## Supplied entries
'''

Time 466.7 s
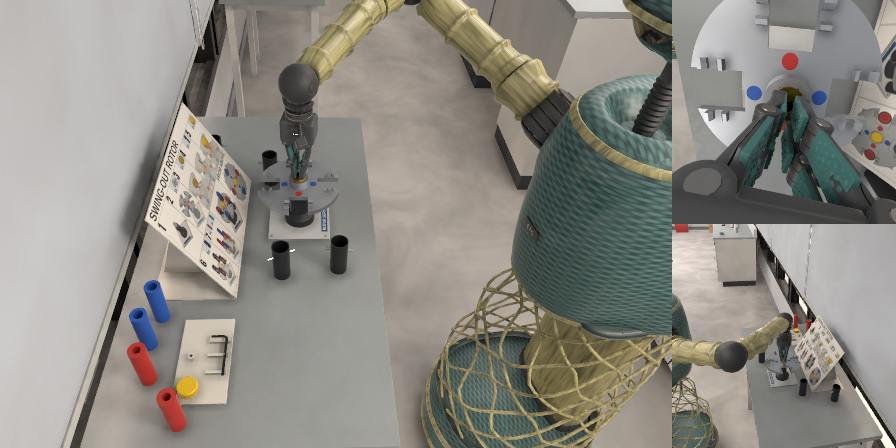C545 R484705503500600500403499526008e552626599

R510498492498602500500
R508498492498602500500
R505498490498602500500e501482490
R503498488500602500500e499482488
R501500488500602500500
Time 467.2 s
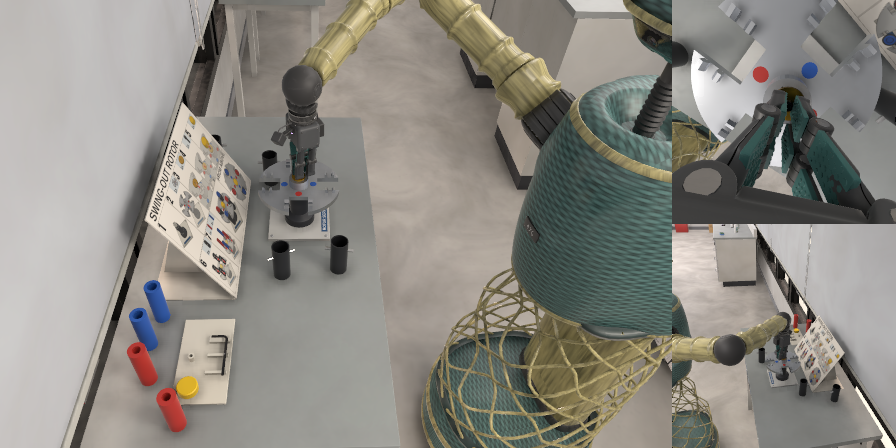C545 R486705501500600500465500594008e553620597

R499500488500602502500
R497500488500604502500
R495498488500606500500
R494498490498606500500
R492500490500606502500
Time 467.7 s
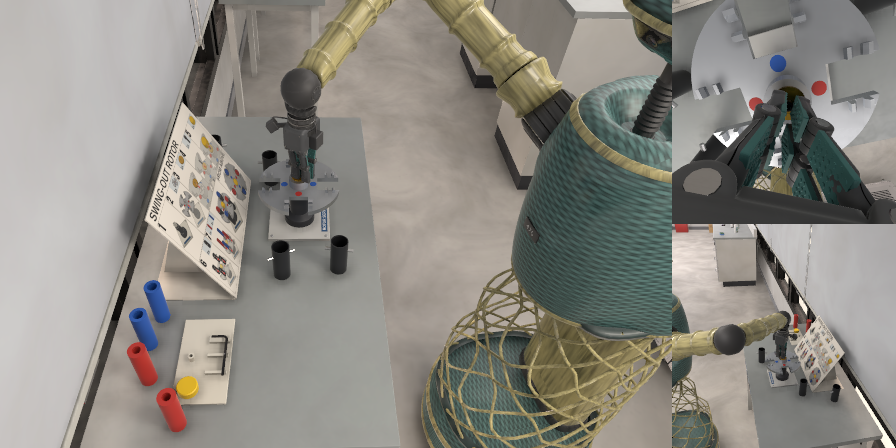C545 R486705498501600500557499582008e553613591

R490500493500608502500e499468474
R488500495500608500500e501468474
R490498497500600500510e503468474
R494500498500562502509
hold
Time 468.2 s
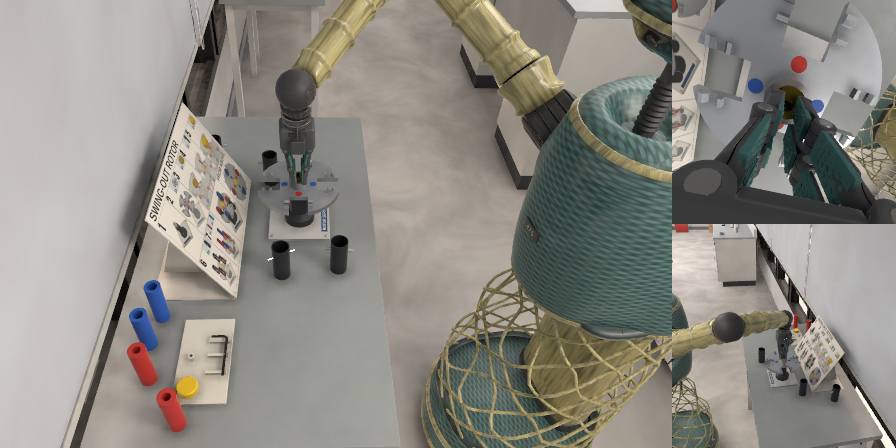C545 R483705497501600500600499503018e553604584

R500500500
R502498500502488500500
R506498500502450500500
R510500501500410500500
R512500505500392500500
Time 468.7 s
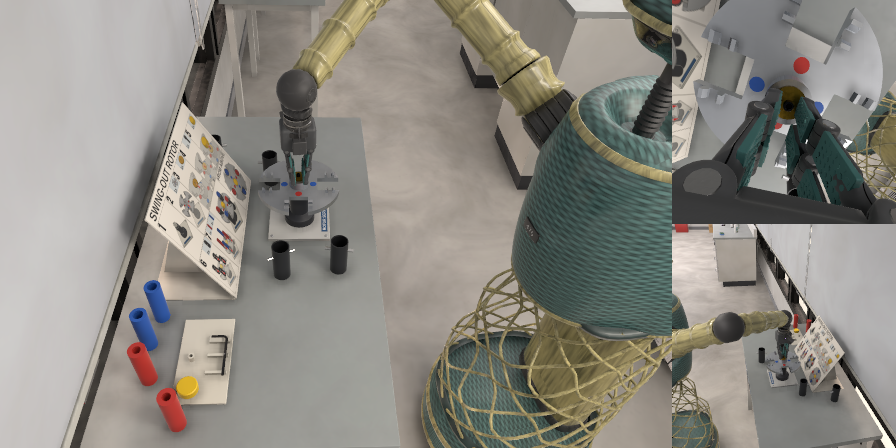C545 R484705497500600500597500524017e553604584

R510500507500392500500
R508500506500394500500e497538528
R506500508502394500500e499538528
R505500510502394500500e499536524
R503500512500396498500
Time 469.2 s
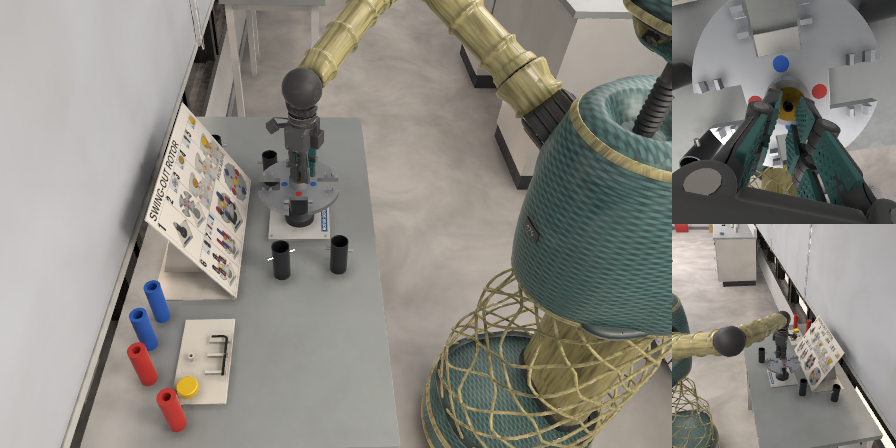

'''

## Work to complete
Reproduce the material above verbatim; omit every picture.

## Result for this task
Time 466.7 s
C545 R484705503500600500403499526008e552626599

R510498492498602500500
R508498492498602500500
R505498490498602500500e501482490
R503498488500602500500e499482488
R501500488500602500500
Time 467.2 s
C545 R486705501500600500465500594008e553620597

R499500488500602502500
R497500488500604502500
R495498488500606500500
R494498490498606500500
R492500490500606502500
Time 467.7 s
C545 R486705498501600500557499582008e553613591

R490500493500608502500e499468474
R488500495500608500500e501468474
R490498497500600500510e503468474
R494500498500562502509
hold
Time 468.2 s
C545 R483705497501600500600499503018e553604584

R500500500
R502498500502488500500
R506498500502450500500
R510500501500410500500
R512500505500392500500
Time 468.7 s
C545 R484705497500600500597500524017e553604584

R510500507500392500500
R508500506500394500500e497538528
R506500508502394500500e499538528
R505500510502394500500e499536524
R503500512500396498500
Time 469.2 s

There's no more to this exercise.